A new documentary on the creepypasta phenomenon is available on HBOGO
In May of 2014, in Waukesha, Wisconsin, a suburb of Milwaukee, 12-year-olds Morgan Geyser and Anissa Weier woke up after a slumber party, led their friend to a wooded area nearby, and stabbed her 19 times with a kitchen knife, leaving her for dead. When questioned by police, the girls said they’d done it to appease a fictional creepypasta character named Slenderman—a figure who’s at once horror movie-creepy and Iron Giant-level misunderstood, depending on which wormhole of fan art you fall down on Tumblr, deviantart, or YouTube. There are a lot of different descriptions of Slenderman out there, but the main gist of the mythology is that he is a tall (you guessed it), slender man who’s able to follow you wherever you go as soon as you learn he exists.

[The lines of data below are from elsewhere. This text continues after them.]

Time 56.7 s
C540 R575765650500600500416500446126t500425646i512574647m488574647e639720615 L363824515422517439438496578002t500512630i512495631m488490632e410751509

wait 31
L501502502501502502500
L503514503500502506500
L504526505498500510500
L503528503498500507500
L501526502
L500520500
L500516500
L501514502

He can teleport, he has no face, and he kind of looks like Meet Joe Black Brad Pitt-meets-the Grim Reaper from The Sims. He’s in a suit, but also he’s quite death-y. The girls claimed the stabbing was a sacrifice that proved their loyalty so they could join Slenderman in his mansion in nearby Nicolet National forest. Their friend, luckily, survived the attack.
HBO released a documentary about the girls Monday called “Beware the Slenderman,” and in it filmmaker Irene Taylor Brodsky tries to make sense of the case’s bizarre details. The victim and her family (understandably) didn’t agree to take part in the doc, so it largely tracks Geyser and Weier’s fight to be tried as children instead of adults, and features interviews with their family members throughout the process. On my end, I went into this with the same level of understanding that I’d had for the Amanda Knox documentary—I’d seen headlines about the case, but never really clicked through to learn what had happened. “Seems awful,” was my general understanding, and as it turns out, it really was.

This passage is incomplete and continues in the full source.